Peer-reviewed veterinary case report
Epidemiology of Canine Cutaneous Histiocytoma: Insights From Age and Topographic Clustering
- Journal:
- Veterinary dermatology (Print)
- Year:
- 2026
- Authors:
- C. D. de Moura et al.
- Species:
- dog
Abstract
Canine cutaneous histiocytoma (CCH) is a benign Langerhans‐cell tumour that often regresses spontaneously via inflammation. To estimate incidence and characterise age and breed–anatomical‐site patterns using two complementary clustering analyses. A total of 359 histopathologically‐confirmed CCHs from a private veterinary laboratory in Portugal (January 2020–January 2022) were analysed with dog‐population denominators from the national registry (SIAC). Incidence rates (IR) were calculated for Lisbon–Setúbal; breed‐ and sex‐specific relative risks (RR) were estimated. Age was modelled with BIC‐selected Gaussian mixtures; breed–site patterns were summarised by hierarchical clustering of site frequencies (heatmaps). Cases concentrated in young dogs (≤ 2 years, 48.8%) and males (58.5%).
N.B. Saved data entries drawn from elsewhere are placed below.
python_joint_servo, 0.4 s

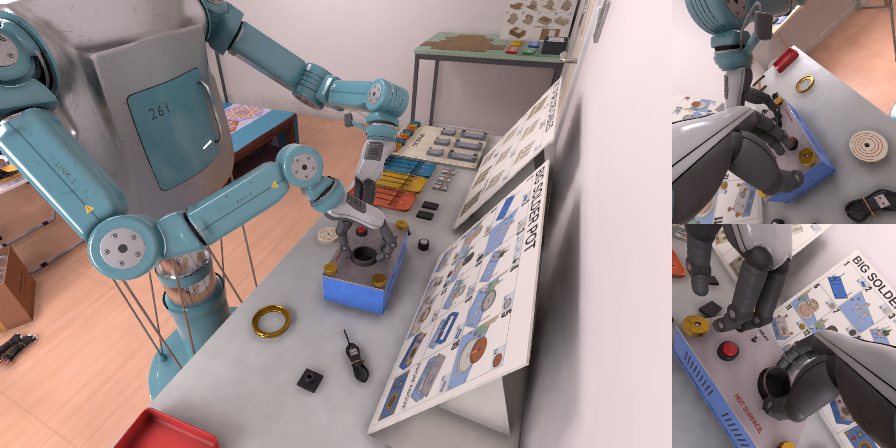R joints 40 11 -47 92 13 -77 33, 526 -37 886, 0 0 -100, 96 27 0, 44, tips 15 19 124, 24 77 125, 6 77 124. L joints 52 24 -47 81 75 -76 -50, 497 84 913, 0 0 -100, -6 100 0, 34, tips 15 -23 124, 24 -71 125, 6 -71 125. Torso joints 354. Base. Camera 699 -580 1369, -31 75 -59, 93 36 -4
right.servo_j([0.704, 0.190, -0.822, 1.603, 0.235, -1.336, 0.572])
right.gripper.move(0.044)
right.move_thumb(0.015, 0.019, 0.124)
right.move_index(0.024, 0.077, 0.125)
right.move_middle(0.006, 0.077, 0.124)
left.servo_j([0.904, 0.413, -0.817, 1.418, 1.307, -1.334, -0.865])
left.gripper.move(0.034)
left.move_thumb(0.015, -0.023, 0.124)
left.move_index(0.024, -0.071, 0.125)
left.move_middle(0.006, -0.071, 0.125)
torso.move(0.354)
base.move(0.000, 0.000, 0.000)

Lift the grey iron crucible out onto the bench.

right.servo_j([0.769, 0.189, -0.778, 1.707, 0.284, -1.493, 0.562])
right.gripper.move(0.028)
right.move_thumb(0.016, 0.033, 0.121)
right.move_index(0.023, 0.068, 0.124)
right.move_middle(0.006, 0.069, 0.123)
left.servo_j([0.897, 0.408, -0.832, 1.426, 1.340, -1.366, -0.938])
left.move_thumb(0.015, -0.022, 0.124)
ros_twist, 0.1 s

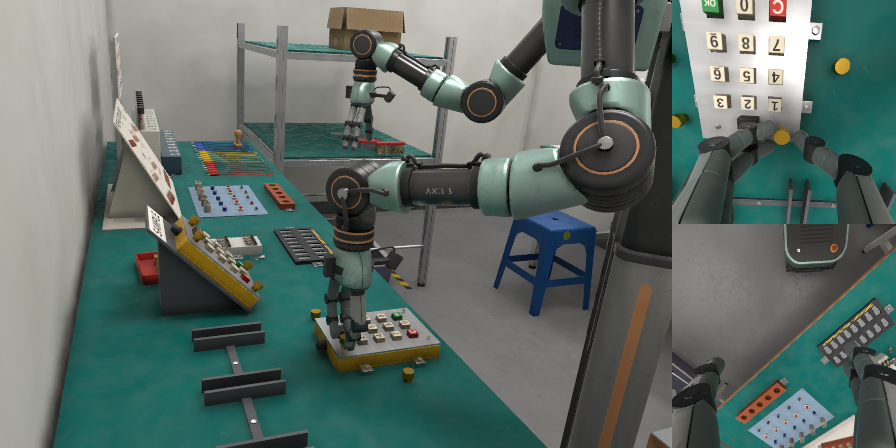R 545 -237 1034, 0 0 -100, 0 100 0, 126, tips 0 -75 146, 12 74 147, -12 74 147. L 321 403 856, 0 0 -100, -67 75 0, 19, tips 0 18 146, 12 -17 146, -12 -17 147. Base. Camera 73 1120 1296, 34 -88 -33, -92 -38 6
Age clustering defined three bands (≈ ≤ 1.5, 1.5–3.5, > 3.5 years) with differing breed and site distributions. Breed–site clustering revealed recurring anatomical predilections by breed and sex. The annual IR in Lisbon–Setúbal was 4.0 per 10,000 dogs (3.5 in females; 4.4 in males). Risk was highest in French bulldogs (RR 11.5; IR 34.1) and Boxers (RR 8.3; IR 24.5) versus mixed‐breed dogs ( p < 0.001). Canine cutaneous histiocytoma (CCH) shows clear age bands and breed‐linked anatomical predilections; these patterns help prioritise ages, sites and breeds for studies of inflammation‐mediated regression.